Hikes and parklands near the city
This first stop might defy your expectations of Hong Kong, but the dense city boasts plenty of green space, anchored by the iconic view from The Peak, the island’s highest point. “This is quite an obvious one,” says Vanderzeil, “but it’s the best way to unwind without having to go too far. It’s a really accessible, beautiful series of walks.” While the tram up to the lookout is reliably packed with tourists, she recommends approaching the trails from Hatton Road on the western side to get the same amazing views without the crowds. It’s an ideal reset for when you first arrive in the city. “I do The Peak every day,” she says. “You feel like you’re in a forest. That’s an incredible thing. We don’t even have that in Brisbane.”
Mid-Levels, Hong Kong
Moksa Slow Beauty & Juice Bar
Once you’ve stretched your legs and cleared your head in nature, treat yourself to some indulgent self-care at this spa, nail and massage parlour, which doubles as a juice bar. Although it’s located next to a popular tourist attraction (the world’s longest escalator), the salon itself is totally chilled out. “You’d think it’d be really chaotic, but it’s a little oasis,” Vanderzeil says. “All the products they use are organic, and they have a really nice selection of fresh juices. And they do great massages. It’s a calm escape in the middle of the city.”
First Floor, 30 Hollywood Road, Central (entrance on Shelley Street)
Cafes in Sheung Wan
An up-and-coming neighbourhood, Sheung Wan is home to some lovely cafes that are ripe for relaxation and people-watching. Vanderzeil singles out Mana!, an organic vegetarian spot with great selections of salads, smoothies and teas. “They’re trying to lead the no-food-waste revolution [here],” she says. “It’s really healthy fare, which is a little bit hard to find in Hong Kong. It’s got a really nice veranda on this pedestrian square.” She also mentions Teakha, a minimalist cafe that does masala chai and beautiful cakes and desserts. “It’s quite relaxed and a bit of an escape,” she says. “The fig scones are out of this world.”
Mana!: 8 Tai on Terrace, Sheung Wan; Teakha: 18B Tai Ping Shan Street, Sheung Wan
Sai Wan Swimming Shed
An open-air spot right on the ocean, this swimming destination on the island’s western side also provides a stunning view. “It’s like a jetty, where all the older, more traditional Hong Kong people go,” says Vanderzeil. “They swim off the jetty around the edge of the island.

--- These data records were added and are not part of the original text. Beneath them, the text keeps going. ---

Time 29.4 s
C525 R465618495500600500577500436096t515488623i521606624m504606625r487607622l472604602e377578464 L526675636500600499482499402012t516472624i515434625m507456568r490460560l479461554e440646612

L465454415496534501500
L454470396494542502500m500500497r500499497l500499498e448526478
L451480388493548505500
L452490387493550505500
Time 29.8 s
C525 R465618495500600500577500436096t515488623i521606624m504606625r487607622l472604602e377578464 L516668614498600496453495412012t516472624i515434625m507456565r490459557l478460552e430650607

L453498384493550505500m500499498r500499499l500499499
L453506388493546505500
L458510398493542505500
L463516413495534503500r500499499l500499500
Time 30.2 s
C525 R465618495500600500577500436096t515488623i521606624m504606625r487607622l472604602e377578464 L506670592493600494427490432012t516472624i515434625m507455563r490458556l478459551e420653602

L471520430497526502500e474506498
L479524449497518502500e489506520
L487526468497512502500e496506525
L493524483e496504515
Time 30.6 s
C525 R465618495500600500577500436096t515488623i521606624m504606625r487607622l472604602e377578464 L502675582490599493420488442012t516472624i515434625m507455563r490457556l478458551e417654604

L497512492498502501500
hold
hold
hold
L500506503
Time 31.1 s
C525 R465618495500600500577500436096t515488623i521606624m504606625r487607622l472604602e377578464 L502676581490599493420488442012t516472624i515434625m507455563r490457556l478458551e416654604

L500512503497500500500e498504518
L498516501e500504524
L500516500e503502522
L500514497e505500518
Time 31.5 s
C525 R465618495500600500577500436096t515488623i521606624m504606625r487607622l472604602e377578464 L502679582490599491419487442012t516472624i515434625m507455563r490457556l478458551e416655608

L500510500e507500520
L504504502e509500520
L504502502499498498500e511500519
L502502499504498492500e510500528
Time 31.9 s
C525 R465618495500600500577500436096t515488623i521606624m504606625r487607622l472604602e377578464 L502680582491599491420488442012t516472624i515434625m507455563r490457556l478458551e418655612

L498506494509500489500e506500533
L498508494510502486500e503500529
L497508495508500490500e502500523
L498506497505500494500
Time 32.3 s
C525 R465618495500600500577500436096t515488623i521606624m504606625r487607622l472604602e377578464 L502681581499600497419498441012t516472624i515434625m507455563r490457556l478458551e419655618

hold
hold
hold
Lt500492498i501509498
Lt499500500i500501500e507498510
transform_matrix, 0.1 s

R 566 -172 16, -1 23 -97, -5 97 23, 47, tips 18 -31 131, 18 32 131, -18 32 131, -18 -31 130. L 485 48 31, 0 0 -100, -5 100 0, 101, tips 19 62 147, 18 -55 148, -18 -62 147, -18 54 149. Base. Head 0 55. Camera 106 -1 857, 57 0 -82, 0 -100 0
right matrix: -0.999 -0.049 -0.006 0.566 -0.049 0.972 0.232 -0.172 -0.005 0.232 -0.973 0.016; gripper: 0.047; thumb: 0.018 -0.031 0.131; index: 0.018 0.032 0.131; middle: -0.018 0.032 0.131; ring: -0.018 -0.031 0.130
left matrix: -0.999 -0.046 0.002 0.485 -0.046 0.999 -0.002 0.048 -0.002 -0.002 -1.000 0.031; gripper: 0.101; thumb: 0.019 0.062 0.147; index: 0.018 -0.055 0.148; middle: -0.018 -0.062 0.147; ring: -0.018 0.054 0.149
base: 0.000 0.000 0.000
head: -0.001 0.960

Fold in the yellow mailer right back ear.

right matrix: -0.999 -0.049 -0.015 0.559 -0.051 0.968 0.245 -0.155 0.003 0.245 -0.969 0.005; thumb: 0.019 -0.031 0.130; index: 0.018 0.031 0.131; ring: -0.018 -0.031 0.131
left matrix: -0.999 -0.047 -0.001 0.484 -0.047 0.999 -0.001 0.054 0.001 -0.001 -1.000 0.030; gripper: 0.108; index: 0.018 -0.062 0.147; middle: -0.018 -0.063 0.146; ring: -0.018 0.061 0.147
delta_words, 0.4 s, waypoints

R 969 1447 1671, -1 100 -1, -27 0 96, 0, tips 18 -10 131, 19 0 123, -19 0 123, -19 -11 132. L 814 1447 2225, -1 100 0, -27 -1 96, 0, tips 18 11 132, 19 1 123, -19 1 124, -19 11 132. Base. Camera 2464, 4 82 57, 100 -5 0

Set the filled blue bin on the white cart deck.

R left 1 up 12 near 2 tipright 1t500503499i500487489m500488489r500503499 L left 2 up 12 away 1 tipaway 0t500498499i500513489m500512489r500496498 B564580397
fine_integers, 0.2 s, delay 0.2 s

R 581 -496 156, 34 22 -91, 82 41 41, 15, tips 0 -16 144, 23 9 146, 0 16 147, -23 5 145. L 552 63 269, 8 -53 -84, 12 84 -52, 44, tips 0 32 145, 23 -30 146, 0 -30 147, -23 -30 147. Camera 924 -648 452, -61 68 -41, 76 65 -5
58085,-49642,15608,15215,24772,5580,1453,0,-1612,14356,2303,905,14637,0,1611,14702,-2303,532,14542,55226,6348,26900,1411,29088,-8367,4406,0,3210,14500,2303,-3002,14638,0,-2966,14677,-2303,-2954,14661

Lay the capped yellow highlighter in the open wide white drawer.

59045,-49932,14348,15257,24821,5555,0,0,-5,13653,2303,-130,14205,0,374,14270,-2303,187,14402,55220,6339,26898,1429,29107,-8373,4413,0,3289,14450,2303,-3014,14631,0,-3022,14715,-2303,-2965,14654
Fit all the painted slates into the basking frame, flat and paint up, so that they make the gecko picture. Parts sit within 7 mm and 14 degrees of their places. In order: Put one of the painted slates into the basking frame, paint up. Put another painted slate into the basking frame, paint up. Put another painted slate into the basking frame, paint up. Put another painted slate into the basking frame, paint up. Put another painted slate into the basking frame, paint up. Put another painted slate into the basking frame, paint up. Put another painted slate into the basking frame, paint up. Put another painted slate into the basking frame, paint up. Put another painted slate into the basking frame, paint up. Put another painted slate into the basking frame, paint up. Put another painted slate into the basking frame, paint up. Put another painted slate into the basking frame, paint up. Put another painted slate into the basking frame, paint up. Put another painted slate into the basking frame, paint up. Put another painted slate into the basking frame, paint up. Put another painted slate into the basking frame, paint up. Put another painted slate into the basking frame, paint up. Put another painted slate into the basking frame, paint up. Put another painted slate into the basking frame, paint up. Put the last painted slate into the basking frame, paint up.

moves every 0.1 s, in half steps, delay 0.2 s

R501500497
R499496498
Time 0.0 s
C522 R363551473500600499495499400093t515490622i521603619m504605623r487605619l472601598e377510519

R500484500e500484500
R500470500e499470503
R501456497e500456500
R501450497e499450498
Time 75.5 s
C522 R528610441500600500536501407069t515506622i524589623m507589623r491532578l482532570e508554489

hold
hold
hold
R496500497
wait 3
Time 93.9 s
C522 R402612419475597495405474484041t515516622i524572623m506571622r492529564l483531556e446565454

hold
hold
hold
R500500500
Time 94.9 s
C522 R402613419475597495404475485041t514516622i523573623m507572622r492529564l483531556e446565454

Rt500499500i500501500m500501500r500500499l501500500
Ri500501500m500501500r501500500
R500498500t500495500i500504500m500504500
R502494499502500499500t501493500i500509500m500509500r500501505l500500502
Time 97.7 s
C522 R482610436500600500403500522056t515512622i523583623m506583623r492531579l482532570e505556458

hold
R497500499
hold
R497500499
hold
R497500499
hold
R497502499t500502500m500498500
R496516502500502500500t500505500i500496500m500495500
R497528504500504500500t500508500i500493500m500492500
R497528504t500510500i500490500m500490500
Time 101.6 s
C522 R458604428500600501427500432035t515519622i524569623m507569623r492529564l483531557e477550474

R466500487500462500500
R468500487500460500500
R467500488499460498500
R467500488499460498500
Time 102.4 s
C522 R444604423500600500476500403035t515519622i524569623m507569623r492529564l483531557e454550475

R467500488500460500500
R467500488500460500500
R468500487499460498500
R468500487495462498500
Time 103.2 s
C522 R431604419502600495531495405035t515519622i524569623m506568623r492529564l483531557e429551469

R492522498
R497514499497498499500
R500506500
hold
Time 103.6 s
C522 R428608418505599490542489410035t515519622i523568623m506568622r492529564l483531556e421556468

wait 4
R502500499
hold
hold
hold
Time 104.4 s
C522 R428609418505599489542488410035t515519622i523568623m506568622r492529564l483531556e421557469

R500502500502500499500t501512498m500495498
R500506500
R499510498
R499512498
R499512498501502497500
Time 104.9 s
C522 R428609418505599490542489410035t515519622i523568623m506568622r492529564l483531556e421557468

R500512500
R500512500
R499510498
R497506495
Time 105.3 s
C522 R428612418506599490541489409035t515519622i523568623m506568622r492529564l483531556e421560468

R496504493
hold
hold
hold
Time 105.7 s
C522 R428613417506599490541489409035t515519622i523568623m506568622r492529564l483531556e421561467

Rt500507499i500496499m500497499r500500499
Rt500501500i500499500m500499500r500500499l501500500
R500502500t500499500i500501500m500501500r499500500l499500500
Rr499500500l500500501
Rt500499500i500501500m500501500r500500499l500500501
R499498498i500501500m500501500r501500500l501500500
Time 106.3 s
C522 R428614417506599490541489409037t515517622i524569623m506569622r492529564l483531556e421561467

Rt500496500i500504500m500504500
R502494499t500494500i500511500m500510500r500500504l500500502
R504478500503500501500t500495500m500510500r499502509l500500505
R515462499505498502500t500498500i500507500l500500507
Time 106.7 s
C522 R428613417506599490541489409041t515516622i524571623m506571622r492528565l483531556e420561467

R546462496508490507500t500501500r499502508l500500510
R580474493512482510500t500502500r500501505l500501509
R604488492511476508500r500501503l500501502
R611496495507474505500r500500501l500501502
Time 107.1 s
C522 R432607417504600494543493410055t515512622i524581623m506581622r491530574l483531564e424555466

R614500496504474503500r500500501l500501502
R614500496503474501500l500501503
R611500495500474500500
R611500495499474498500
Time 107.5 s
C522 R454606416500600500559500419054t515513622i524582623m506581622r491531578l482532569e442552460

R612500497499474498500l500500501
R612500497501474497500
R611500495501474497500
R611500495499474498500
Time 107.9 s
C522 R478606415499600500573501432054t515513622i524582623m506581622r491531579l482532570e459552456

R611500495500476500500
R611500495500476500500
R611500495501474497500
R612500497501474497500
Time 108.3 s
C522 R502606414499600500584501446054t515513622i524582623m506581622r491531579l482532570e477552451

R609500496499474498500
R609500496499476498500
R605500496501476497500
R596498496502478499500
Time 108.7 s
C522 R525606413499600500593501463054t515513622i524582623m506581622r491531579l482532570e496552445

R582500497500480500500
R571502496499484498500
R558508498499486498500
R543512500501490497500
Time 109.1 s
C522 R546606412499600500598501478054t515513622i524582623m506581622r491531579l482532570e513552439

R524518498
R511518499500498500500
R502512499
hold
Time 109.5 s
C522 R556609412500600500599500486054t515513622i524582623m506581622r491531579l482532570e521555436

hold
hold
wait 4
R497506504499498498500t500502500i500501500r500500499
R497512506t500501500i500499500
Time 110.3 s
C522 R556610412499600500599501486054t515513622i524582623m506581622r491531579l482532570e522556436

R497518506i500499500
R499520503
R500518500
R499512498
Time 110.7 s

I’ve never swum there, but it’s just a really nice place to go and have a coffee. The best time to go is in the morning, when there’s not a lot of people.” Again, escaping the crowds is key for keeping your visit cruisy in Hong Kong.
Victoria Road, Mount Davis
Frank’s Italian American
A self-described “red sauce bar, restaurant and music joint … with its roots in northern New Jersey”, this downtown spot opened in December 2018. Vanderzeil adores Frank’s for its cosy upstairs booths. “It’s great for just relaxing with a glass of wine – having a low-key night, but still going out and having a nice time,” she says. And while her husband actually designed the fit-out, she insists that she’s not biased. “It’s actually really good!” she says, laughing.